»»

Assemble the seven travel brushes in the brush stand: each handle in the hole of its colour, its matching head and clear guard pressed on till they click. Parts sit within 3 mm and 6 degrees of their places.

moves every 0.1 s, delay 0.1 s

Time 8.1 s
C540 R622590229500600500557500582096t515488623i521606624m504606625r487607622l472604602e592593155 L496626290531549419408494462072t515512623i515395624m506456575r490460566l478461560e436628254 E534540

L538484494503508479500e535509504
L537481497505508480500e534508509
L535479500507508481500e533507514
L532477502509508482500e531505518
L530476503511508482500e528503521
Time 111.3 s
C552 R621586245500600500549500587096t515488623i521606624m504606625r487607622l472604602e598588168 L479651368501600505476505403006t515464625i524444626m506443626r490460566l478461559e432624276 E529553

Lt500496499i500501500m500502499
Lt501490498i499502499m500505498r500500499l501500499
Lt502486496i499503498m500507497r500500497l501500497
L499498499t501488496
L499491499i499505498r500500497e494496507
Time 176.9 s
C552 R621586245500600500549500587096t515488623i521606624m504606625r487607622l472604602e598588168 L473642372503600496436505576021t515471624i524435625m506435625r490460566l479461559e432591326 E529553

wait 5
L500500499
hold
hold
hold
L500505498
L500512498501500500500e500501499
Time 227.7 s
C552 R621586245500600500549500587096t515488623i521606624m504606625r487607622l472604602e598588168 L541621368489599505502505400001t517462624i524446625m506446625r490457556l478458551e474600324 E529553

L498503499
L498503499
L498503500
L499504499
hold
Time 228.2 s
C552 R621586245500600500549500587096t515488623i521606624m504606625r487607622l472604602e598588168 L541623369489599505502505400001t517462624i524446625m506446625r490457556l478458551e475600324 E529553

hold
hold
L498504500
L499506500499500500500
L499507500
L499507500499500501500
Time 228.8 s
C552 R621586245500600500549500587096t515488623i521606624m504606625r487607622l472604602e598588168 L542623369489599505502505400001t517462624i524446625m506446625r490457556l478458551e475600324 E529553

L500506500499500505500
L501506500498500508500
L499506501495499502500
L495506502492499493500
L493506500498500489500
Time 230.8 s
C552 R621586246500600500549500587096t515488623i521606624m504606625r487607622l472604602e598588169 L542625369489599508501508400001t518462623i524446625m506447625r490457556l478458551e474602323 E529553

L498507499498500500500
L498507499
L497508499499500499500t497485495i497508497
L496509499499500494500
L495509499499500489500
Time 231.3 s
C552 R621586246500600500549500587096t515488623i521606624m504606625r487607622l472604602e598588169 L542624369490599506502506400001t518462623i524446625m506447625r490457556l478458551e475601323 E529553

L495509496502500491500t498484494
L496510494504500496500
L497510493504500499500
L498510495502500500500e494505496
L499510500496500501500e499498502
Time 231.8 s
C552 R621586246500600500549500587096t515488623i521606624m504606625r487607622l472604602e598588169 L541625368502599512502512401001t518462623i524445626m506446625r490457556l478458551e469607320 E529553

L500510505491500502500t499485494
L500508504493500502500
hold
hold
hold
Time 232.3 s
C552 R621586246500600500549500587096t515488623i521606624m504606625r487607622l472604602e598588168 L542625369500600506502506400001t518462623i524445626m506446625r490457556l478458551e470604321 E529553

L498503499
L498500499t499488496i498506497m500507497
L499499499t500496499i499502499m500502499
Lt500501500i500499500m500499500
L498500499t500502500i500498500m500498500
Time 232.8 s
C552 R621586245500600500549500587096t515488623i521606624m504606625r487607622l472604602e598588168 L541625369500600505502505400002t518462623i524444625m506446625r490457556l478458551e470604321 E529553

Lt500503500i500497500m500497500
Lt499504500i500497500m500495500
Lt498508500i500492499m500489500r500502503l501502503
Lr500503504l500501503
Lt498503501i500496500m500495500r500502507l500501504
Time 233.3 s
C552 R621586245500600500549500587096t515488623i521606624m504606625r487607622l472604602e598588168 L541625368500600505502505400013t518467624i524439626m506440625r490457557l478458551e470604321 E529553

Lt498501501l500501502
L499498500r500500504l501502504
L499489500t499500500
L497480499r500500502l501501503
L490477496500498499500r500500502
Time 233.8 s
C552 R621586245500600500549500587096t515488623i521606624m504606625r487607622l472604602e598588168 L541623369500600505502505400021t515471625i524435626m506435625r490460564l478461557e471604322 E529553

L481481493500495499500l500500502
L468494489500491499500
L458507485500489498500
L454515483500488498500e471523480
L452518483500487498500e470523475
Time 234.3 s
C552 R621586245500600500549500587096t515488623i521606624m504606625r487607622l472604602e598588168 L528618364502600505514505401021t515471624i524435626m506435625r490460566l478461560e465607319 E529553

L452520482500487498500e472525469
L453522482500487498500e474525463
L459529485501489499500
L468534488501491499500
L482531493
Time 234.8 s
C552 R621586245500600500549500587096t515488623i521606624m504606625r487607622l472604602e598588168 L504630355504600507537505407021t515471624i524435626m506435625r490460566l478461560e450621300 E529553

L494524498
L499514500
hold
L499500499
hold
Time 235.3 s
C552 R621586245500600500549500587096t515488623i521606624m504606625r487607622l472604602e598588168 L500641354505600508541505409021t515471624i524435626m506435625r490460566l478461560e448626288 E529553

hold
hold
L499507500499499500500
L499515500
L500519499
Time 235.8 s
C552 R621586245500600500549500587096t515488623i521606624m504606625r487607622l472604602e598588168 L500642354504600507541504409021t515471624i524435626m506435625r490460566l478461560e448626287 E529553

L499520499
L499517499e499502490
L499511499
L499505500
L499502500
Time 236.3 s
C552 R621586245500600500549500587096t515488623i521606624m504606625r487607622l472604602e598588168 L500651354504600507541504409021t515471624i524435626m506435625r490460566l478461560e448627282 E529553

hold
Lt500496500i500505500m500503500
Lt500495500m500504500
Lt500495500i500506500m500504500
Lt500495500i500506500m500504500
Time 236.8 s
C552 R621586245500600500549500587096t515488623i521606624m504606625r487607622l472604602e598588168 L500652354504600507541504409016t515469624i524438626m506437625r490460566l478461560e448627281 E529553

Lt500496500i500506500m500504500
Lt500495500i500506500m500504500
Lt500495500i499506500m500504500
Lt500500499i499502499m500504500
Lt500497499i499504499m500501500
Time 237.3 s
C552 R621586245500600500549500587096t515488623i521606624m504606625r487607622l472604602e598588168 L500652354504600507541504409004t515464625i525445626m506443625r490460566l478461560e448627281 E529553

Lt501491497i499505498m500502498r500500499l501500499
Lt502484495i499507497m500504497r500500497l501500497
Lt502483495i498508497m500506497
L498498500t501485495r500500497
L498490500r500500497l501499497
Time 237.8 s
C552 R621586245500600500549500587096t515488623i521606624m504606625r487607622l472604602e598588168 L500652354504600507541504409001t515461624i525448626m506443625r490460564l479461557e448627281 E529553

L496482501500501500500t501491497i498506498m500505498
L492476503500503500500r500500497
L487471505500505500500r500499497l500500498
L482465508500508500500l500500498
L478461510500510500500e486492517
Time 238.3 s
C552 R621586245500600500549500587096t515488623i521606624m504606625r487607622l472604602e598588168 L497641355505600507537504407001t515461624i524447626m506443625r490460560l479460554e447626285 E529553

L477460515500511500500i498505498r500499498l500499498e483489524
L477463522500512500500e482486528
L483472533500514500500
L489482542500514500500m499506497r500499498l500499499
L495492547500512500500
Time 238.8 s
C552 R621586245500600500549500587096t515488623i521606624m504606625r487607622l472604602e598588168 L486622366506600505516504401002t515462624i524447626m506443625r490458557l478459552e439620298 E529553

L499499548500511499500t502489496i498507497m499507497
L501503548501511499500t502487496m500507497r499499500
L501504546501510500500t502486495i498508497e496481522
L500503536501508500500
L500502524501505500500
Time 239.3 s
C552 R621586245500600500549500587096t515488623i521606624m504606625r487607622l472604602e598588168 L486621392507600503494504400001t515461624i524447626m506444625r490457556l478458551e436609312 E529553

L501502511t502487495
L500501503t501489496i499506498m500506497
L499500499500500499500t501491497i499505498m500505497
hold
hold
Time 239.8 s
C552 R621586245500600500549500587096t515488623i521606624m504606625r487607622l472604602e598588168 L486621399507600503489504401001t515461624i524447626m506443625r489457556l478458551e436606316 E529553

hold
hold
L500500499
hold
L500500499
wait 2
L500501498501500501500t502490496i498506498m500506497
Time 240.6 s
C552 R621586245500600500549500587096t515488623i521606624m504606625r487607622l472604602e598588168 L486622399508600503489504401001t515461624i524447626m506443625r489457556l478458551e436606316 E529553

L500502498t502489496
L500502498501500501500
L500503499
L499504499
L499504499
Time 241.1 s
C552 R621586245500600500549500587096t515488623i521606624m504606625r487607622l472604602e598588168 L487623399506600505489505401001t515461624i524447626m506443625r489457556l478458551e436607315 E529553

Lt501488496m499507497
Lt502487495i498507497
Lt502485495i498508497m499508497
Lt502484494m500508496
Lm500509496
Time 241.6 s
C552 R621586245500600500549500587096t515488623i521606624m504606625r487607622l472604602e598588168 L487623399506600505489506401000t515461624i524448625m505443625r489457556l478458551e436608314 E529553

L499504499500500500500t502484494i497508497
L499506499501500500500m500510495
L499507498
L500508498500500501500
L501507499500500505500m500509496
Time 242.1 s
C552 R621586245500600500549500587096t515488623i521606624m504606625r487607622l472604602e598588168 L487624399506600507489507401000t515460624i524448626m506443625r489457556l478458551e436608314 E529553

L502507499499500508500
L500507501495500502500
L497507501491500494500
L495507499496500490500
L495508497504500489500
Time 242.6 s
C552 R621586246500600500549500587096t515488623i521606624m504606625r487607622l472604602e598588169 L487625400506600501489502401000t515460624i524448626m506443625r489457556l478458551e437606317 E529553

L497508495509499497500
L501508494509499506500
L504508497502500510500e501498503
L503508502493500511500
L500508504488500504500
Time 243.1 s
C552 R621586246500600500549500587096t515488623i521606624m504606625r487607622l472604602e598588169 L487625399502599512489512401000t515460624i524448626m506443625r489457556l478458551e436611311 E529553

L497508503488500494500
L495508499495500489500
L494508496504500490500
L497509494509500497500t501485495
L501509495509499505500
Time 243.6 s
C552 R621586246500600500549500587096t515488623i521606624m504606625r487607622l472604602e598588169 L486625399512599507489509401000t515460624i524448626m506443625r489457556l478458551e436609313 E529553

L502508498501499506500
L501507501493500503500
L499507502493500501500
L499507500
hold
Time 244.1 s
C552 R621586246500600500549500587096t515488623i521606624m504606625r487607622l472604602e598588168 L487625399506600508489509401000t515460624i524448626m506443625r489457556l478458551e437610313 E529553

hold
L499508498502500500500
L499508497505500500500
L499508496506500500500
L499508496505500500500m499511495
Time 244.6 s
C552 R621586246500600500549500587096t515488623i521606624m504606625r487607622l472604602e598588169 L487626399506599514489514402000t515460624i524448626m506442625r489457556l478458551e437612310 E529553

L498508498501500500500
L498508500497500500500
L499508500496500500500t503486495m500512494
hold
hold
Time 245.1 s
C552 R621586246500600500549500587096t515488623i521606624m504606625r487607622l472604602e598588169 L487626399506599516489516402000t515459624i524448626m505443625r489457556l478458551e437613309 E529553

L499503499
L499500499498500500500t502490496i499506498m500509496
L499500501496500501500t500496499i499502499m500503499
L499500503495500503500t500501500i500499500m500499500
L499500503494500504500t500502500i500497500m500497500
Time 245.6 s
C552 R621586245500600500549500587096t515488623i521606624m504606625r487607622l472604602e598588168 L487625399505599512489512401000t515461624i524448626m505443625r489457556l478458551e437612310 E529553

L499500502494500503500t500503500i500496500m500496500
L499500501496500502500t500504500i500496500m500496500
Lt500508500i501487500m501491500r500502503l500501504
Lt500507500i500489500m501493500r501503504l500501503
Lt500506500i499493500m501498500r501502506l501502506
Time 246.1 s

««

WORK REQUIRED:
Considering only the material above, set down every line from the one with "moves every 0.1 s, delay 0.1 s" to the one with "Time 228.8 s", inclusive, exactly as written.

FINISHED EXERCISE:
moves every 0.1 s, delay 0.1 s

Time 8.1 s
C540 R622590229500600500557500582096t515488623i521606624m504606625r487607622l472604602e592593155 L496626290531549419408494462072t515512623i515395624m506456575r490460566l478461560e436628254 E534540

L538484494503508479500e535509504
L537481497505508480500e534508509
L535479500507508481500e533507514
L532477502509508482500e531505518
L530476503511508482500e528503521
Time 111.3 s
C552 R621586245500600500549500587096t515488623i521606624m504606625r487607622l472604602e598588168 L479651368501600505476505403006t515464625i524444626m506443626r490460566l478461559e432624276 E529553

Lt500496499i500501500m500502499
Lt501490498i499502499m500505498r500500499l501500499
Lt502486496i499503498m500507497r500500497l501500497
L499498499t501488496
L499491499i499505498r500500497e494496507
Time 176.9 s
C552 R621586245500600500549500587096t515488623i521606624m504606625r487607622l472604602e598588168 L473642372503600496436505576021t515471624i524435625m506435625r490460566l479461559e432591326 E529553

wait 5
L500500499
hold
hold
hold
L500505498
L500512498501500500500e500501499
Time 227.7 s
C552 R621586245500600500549500587096t515488623i521606624m504606625r487607622l472604602e598588168 L541621368489599505502505400001t517462624i524446625m506446625r490457556l478458551e474600324 E529553

L498503499
L498503499
L498503500
L499504499
hold
Time 228.2 s
C552 R621586245500600500549500587096t515488623i521606624m504606625r487607622l472604602e598588168 L541623369489599505502505400001t517462624i524446625m506446625r490457556l478458551e475600324 E529553

hold
hold
L498504500
L499506500499500500500
L499507500
L499507500499500501500
Time 228.8 s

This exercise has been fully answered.